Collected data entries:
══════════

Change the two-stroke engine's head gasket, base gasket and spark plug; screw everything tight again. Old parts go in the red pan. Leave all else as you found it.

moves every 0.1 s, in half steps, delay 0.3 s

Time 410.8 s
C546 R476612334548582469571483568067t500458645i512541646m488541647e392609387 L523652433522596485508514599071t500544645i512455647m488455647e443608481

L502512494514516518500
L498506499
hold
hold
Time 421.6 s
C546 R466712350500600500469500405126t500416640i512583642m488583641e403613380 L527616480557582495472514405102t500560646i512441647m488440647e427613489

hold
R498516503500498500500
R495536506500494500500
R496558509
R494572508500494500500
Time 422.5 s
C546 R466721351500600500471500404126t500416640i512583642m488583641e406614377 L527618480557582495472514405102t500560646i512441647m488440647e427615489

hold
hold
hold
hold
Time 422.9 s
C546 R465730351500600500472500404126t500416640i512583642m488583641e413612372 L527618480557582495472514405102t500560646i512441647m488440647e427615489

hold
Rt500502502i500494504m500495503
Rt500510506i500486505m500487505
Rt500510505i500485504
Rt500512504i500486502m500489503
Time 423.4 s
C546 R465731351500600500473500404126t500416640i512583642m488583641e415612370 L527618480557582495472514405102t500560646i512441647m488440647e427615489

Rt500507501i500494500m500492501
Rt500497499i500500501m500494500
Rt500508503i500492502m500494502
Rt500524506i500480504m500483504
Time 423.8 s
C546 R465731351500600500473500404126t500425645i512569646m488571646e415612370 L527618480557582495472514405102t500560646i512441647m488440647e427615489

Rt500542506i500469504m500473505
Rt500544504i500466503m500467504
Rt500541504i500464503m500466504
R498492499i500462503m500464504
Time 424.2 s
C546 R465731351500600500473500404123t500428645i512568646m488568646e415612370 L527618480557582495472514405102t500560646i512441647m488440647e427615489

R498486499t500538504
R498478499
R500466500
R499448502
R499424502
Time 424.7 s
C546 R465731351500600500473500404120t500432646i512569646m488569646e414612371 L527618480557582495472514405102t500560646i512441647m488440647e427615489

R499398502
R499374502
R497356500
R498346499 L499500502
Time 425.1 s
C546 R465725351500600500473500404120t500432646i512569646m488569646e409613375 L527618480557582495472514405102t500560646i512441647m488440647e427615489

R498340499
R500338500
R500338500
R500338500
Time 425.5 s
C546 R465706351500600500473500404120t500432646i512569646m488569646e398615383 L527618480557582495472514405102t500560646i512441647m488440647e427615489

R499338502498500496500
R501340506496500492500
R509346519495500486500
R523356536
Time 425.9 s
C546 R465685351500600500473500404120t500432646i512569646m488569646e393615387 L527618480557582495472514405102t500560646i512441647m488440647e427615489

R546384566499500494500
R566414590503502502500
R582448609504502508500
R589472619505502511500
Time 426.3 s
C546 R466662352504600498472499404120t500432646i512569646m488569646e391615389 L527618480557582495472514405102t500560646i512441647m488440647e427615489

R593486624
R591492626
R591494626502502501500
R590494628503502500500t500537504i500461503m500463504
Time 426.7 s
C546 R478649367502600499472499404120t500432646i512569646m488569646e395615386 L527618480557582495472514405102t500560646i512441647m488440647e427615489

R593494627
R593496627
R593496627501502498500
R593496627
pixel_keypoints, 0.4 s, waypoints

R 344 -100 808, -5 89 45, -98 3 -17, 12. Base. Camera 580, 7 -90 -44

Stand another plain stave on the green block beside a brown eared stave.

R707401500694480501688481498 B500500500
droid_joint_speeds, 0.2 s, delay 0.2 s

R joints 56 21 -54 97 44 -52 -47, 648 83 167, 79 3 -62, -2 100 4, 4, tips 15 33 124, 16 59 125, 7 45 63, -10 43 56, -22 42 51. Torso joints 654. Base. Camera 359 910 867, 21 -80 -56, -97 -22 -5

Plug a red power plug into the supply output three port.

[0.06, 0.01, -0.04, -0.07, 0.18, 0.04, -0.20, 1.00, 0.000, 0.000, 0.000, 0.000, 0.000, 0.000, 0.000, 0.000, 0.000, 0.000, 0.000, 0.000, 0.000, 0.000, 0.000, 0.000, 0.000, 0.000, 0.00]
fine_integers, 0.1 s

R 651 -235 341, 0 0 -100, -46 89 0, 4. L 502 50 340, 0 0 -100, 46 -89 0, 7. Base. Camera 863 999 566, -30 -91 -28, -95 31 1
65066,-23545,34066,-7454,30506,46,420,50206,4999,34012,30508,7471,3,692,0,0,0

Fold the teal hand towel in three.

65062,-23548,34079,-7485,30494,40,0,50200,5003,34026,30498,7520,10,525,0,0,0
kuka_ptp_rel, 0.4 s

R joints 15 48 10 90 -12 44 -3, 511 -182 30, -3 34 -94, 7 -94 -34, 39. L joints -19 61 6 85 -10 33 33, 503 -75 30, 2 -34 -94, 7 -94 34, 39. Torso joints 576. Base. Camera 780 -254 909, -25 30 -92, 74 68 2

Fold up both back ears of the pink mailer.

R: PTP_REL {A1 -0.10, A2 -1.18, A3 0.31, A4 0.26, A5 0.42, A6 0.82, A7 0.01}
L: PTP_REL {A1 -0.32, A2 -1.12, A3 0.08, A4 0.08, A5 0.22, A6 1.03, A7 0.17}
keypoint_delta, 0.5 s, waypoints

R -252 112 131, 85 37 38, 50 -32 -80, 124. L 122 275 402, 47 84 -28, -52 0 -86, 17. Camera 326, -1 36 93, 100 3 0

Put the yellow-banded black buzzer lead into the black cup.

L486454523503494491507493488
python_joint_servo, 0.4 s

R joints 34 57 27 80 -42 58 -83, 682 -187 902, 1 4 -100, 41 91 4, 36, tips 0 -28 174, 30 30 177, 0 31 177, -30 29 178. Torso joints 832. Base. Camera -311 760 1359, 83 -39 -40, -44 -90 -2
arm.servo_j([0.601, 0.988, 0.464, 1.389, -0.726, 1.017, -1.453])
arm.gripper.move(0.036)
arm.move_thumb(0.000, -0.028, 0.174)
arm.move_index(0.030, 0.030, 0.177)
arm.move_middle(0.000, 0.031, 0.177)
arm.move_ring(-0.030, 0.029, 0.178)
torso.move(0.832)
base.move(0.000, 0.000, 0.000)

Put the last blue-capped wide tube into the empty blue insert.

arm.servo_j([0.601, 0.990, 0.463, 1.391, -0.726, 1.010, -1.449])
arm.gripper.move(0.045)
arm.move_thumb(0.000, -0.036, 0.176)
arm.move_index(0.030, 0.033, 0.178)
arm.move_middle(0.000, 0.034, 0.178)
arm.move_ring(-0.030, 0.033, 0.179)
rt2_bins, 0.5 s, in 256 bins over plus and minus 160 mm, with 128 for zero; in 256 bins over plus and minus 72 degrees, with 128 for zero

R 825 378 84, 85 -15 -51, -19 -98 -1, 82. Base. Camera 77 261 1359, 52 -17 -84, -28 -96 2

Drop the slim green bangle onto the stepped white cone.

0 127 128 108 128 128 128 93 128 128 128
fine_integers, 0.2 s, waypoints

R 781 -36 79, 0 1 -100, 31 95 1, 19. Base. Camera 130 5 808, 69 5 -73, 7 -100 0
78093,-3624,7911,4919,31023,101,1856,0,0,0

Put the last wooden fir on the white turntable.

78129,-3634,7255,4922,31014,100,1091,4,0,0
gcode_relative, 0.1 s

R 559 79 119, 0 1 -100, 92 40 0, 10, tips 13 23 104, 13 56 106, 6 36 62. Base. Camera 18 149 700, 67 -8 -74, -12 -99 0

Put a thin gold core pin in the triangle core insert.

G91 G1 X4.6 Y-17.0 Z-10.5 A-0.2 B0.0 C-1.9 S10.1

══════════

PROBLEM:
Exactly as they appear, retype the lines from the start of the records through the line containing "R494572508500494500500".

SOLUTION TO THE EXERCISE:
Change the two-stroke engine's head gasket, base gasket and spark plug; screw everything tight again. Old parts go in the red pan. Leave all else as you found it.

moves every 0.1 s, in half steps, delay 0.3 s

Time 410.8 s
C546 R476612334548582469571483568067t500458645i512541646m488541647e392609387 L523652433522596485508514599071t500544645i512455647m488455647e443608481

L502512494514516518500
L498506499
hold
hold
Time 421.6 s
C546 R466712350500600500469500405126t500416640i512583642m488583641e403613380 L527616480557582495472514405102t500560646i512441647m488440647e427613489

hold
R498516503500498500500
R495536506500494500500
R496558509
R494572508500494500500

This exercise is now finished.